In the pharmaceutical industry, rapid preparative isolation is required for a number of reasons. These range from the use of chromatographic markers for the purpose of structure elucidation, for determination of relative response factors, and for reference standards. Current regulatory requirements on the control of impurities and degradation products in drug substances and drug product, dictate that for impurities at levels greater than 0.1%, unambiguous characterization is required.1 Modern, sophisticated, spectral hyphenated techniques, such as liquid chromatography mass spectrometry (LC-MS), liquid chromatography mass spectrometry-mass spectrometry (LC-MS/MS), and liquid chromatography nuclear magnetic resonance (LC-NMR), are already being extensively used by the industry, but in many instances, these techniques in isolation are not successful and an extra purification step is required to isolate the impurities for subsequent unambiguous characterization.2

Supercritical fluid chromatography (SFC) is a normal-phase chromatographic technique which found its place early in its development with chiral separations. In recent years, the improved quality of available hardware has led to a wider uptake of the technology for achiral separation applications, and has replaced reverse phase liquid chromatography (RPLC) separation techniques for the resolution of closely related species within the pharmaceutical and life science industries.3

The use of a super critical gas in chromatography, typically carbon dioxide due to the easily achievable conditions required to reach its critical point, (74 bar pressure and >32 °C temperature) offers several key benefits. Once above the critical point the liquid and gas phases are no longer distinct, meaning the super critical phase has solubilizing properties which are similar to a liquid with gas-like diffusivity. This translates chromatographically to lower back-pressures, allowing the use of higher flow rates, resulting in quicker analysis and more efficient chromatographic separations. SFC has also been praised as a ‘green’ separation technique eliminating the need for organic solvents such as heptane and hexane. Typical co-solvents used in SFC are alcohols (methanol, ethanol, or isopropanol) which are seen as a preferred solvent of choice because they are recognized by most as green chemistry initiatives.

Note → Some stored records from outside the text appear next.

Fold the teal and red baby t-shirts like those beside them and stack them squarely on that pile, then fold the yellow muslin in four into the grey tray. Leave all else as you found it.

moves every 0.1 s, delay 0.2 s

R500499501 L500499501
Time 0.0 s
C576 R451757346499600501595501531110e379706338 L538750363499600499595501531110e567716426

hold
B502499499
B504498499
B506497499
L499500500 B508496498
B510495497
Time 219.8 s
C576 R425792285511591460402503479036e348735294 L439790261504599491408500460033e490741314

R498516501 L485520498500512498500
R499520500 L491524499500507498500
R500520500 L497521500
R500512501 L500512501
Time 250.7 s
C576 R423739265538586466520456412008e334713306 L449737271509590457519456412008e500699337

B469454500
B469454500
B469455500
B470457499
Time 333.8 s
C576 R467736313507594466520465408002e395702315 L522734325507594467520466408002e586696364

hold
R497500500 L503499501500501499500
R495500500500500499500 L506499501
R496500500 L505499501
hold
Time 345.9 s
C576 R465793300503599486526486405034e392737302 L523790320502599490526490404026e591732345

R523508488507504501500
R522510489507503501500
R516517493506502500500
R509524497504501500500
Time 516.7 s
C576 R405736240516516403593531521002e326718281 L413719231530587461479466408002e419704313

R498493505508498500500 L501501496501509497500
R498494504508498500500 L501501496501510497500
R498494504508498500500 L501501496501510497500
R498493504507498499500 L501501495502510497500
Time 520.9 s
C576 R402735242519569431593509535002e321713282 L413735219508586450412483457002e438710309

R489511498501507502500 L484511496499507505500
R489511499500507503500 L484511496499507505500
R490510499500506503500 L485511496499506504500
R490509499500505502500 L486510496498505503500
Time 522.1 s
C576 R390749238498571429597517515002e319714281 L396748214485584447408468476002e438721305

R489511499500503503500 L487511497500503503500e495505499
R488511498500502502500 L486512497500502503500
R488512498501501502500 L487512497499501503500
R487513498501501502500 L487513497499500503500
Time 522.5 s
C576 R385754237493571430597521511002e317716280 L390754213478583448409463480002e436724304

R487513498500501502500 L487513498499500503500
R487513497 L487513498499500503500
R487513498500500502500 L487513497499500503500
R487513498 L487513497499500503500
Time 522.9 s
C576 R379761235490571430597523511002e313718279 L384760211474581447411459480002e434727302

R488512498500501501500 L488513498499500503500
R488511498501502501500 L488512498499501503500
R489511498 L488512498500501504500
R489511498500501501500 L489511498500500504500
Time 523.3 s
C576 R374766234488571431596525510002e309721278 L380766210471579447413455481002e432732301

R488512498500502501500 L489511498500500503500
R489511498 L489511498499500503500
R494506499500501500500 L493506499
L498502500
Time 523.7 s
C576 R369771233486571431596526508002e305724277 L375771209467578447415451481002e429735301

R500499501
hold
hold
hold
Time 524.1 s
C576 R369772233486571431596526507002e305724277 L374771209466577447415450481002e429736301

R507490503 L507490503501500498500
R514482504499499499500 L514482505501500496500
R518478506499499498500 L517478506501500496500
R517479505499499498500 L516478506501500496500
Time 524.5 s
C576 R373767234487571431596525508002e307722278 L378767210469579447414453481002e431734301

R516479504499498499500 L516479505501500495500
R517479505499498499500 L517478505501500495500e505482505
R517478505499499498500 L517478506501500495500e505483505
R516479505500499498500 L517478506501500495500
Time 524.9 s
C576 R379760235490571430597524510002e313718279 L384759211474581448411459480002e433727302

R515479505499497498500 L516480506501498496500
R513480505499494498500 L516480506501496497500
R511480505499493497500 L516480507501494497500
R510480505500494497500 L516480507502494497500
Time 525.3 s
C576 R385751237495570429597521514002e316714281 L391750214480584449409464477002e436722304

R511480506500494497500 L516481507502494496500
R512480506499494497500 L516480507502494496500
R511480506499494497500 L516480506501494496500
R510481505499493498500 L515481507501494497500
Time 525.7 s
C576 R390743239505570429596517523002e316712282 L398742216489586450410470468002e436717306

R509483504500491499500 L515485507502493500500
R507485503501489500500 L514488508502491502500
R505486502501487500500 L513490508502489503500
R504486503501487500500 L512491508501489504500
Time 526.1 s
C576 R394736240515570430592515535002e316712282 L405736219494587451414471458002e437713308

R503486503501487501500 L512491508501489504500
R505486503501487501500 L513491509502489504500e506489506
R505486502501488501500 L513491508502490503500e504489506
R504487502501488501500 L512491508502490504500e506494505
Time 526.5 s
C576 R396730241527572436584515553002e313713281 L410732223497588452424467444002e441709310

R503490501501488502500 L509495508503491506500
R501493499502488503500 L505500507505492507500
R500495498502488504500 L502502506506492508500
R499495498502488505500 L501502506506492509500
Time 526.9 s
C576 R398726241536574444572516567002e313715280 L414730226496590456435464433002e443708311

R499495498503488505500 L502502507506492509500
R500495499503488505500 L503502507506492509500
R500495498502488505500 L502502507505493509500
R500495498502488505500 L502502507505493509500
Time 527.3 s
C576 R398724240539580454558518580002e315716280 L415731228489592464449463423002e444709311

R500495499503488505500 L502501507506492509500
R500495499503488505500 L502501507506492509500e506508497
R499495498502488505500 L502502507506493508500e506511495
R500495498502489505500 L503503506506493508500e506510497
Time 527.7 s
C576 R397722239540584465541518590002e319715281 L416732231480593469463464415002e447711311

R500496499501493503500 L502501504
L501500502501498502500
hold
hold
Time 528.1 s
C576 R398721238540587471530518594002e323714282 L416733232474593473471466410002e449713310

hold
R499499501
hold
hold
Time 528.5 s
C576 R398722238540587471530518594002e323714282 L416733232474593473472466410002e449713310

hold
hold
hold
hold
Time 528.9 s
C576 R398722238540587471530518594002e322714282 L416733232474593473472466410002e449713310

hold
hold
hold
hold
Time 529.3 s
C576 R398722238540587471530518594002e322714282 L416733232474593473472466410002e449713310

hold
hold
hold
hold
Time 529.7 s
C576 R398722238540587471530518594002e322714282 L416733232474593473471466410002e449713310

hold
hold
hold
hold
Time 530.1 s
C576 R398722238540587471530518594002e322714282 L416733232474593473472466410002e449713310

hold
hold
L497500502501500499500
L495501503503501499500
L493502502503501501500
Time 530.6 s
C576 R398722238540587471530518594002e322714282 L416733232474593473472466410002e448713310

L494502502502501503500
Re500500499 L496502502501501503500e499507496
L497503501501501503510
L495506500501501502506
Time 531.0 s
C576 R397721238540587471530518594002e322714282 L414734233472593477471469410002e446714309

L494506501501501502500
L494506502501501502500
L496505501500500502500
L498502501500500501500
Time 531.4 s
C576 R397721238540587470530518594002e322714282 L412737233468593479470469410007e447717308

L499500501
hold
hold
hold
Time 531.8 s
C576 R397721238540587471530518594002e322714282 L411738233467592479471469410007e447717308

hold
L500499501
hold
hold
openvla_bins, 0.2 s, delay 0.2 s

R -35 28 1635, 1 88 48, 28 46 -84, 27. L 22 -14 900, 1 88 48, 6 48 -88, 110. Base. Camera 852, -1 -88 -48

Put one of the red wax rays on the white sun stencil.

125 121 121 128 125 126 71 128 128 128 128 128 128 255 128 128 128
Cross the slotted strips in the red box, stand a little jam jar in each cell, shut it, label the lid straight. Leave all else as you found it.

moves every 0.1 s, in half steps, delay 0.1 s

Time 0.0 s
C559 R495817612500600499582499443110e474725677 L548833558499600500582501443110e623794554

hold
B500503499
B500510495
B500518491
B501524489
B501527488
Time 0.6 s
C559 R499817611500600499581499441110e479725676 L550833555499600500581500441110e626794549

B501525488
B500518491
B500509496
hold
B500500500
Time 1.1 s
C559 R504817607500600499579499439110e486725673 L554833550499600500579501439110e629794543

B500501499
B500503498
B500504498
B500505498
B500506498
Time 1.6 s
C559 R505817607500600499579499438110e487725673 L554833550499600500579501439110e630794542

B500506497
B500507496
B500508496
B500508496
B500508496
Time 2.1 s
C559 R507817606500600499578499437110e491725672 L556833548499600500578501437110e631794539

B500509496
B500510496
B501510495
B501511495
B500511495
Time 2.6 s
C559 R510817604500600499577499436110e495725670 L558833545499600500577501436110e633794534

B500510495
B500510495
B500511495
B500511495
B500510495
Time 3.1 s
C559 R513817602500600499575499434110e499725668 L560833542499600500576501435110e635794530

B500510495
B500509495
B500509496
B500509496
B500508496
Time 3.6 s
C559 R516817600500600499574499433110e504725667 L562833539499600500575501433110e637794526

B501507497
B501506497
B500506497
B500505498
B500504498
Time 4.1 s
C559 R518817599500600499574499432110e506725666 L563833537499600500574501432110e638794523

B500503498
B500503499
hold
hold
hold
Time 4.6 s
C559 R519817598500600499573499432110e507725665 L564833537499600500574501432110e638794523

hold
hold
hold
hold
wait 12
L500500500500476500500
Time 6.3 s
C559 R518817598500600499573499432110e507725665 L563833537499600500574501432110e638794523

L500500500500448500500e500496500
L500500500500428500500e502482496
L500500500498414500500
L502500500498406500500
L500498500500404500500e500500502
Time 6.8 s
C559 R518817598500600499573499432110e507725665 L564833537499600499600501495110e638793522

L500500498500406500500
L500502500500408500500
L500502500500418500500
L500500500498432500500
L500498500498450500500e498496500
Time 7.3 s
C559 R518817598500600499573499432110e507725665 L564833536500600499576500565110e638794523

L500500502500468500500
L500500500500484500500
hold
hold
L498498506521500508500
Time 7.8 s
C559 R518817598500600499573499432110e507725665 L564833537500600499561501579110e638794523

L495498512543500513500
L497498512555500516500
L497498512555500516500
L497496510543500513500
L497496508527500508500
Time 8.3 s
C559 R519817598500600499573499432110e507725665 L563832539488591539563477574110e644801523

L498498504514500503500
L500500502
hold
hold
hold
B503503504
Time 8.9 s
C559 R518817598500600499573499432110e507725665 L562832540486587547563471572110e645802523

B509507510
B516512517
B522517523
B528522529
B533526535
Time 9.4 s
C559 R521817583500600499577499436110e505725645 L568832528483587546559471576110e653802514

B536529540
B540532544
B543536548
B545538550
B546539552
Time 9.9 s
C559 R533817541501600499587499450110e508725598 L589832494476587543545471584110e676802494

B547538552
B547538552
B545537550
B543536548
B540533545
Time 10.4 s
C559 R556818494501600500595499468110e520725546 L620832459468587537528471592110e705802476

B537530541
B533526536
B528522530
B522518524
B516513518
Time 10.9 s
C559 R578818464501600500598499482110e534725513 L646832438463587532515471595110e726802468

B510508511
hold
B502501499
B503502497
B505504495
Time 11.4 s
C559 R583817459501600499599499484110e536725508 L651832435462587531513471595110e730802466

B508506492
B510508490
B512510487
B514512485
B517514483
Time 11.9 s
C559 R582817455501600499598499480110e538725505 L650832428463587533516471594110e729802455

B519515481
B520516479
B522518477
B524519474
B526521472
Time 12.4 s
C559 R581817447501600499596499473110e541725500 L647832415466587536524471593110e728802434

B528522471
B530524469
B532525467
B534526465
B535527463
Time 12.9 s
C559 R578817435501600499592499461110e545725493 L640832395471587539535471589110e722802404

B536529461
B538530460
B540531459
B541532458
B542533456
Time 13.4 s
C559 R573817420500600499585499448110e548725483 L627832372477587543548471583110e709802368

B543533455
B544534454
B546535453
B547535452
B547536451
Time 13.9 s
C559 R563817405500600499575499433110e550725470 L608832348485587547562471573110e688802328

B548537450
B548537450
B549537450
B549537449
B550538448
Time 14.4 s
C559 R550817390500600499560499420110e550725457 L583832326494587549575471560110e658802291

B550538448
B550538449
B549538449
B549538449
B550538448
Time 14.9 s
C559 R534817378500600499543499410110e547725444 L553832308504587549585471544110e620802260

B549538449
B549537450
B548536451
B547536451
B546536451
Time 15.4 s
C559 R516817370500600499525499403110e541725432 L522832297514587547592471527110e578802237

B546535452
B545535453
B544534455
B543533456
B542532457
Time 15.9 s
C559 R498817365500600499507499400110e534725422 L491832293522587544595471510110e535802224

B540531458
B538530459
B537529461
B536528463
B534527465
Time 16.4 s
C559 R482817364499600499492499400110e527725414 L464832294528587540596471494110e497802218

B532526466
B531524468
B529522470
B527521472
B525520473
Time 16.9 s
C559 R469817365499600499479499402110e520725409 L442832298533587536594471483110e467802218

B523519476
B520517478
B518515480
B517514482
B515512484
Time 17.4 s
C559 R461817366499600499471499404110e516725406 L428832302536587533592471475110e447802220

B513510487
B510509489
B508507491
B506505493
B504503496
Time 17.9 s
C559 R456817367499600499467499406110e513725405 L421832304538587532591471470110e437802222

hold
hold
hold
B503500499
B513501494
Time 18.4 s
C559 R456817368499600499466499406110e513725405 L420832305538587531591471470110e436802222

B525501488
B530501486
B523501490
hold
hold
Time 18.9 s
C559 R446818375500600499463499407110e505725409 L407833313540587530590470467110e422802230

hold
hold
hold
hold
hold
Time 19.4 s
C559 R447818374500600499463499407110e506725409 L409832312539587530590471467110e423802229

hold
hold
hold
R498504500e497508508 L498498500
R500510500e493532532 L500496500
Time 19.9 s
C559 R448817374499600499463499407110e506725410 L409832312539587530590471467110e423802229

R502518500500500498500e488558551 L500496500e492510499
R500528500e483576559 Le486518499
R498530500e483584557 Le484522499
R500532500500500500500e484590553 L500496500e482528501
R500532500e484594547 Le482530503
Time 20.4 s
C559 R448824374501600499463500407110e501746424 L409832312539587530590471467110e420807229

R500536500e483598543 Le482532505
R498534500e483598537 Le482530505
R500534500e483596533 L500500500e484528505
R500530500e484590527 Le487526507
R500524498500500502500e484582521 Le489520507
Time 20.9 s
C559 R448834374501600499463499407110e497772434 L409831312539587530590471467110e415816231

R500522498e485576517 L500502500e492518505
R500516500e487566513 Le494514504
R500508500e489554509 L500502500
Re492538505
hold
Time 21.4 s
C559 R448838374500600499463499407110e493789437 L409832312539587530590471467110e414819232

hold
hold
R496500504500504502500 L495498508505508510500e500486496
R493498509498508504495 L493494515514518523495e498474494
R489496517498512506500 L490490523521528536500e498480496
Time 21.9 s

For preparative and semi-preparative applications, the use of SFC allows the majority of the mobile phase to be a gas under normal temperatures and pressures, meaning that the resulting fractions are lower volume organic solutions. This reduces the time and cost associated with solvent evaporation. The use of SFC for achiral applications also avoids the use of pH modifiers, ion pair reagents, and buffers, all of which can be left as residues in final compounds or may interact with chemically sensitive analytes on concentration and dry down.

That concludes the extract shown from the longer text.